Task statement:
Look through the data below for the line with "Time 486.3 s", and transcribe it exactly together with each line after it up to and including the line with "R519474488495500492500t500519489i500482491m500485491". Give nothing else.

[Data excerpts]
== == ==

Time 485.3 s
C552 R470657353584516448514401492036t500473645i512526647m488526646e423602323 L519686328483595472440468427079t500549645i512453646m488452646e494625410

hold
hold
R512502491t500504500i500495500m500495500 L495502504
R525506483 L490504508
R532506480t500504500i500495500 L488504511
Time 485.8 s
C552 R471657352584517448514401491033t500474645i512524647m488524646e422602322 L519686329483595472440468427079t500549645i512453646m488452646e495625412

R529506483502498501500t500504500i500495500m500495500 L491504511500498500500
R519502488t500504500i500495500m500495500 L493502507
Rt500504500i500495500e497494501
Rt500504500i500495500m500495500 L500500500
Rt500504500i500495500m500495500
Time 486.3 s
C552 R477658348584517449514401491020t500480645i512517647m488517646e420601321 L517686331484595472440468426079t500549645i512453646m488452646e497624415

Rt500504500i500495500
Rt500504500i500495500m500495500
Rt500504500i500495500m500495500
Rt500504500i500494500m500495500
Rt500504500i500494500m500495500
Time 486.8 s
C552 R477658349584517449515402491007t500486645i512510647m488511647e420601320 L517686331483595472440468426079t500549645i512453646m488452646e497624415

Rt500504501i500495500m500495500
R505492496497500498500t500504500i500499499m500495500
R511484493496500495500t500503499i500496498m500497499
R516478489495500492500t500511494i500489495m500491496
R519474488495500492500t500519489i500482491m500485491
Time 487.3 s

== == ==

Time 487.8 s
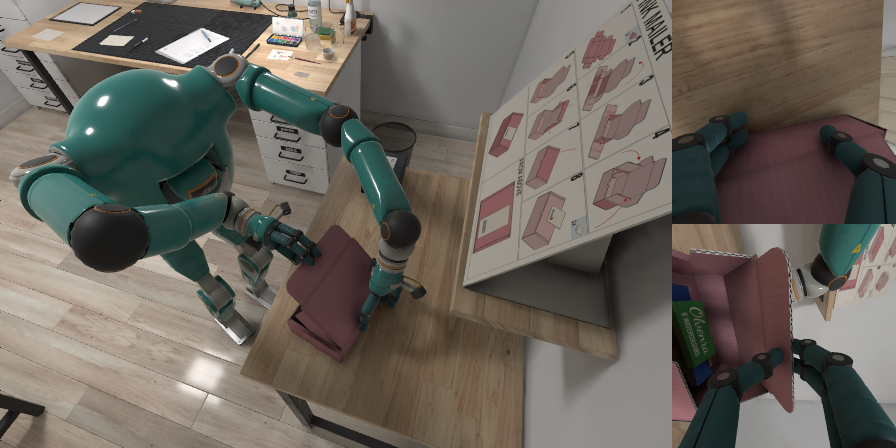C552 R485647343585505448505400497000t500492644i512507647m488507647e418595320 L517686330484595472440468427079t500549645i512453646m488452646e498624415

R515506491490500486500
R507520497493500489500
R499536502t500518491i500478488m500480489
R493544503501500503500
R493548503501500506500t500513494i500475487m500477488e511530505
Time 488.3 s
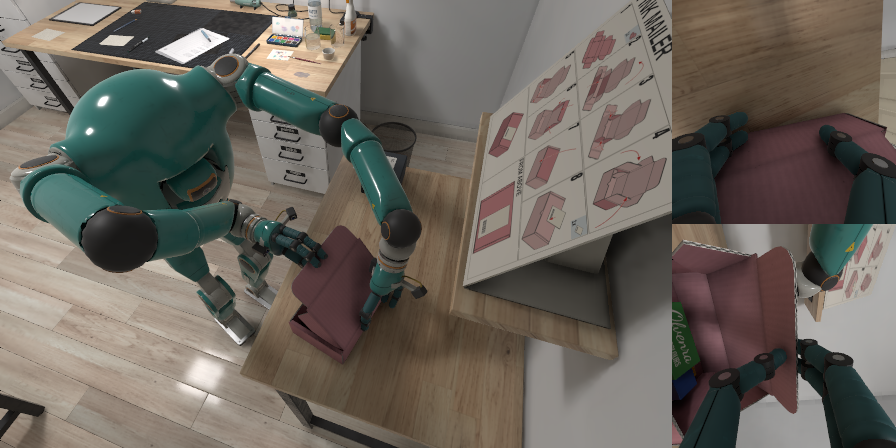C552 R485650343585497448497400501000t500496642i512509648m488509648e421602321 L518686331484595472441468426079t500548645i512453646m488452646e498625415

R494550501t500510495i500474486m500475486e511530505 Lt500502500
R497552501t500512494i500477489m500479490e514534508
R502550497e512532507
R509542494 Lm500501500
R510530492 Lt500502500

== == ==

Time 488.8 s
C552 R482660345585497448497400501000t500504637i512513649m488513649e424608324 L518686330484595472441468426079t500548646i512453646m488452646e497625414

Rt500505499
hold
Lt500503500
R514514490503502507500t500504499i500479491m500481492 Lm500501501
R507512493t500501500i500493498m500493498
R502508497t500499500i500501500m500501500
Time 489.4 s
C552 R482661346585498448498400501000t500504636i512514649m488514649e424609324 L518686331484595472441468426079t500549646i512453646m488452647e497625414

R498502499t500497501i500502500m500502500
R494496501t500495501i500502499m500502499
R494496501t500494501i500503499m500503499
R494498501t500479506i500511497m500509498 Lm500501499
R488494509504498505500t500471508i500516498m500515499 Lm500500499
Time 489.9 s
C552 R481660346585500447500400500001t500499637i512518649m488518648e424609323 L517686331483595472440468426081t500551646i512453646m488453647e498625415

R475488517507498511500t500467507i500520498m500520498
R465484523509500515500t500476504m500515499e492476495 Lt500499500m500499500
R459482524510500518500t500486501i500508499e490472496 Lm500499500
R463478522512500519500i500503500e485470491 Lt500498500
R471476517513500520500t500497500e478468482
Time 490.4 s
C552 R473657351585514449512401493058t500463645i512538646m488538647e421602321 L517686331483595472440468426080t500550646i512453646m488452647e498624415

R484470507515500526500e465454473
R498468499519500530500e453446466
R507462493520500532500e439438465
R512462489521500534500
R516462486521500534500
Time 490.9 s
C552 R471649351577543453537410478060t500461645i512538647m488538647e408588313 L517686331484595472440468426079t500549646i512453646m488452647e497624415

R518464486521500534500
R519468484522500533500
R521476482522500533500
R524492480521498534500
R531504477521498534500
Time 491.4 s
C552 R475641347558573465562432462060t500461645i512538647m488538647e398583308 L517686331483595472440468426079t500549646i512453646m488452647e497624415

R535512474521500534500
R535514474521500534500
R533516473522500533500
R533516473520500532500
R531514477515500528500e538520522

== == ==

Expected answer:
Time 486.3 s
C552 R477658348584517449514401491020t500480645i512517647m488517646e420601321 L517686331484595472440468426079t500549645i512453646m488452646e497624415

Rt500504500i500495500
Rt500504500i500495500m500495500
Rt500504500i500495500m500495500
Rt500504500i500494500m500495500
Rt500504500i500494500m500495500
Time 486.8 s
C552 R477658349584517449515402491007t500486645i512510647m488511647e420601320 L517686331483595472440468426079t500549645i512453646m488452646e497624415

Rt500504501i500495500m500495500
R505492496497500498500t500504500i500499499m500495500
R511484493496500495500t500503499i500496498m500497499
R516478489495500492500t500511494i500489495m500491496
R519474488495500492500t500519489i500482491m500485491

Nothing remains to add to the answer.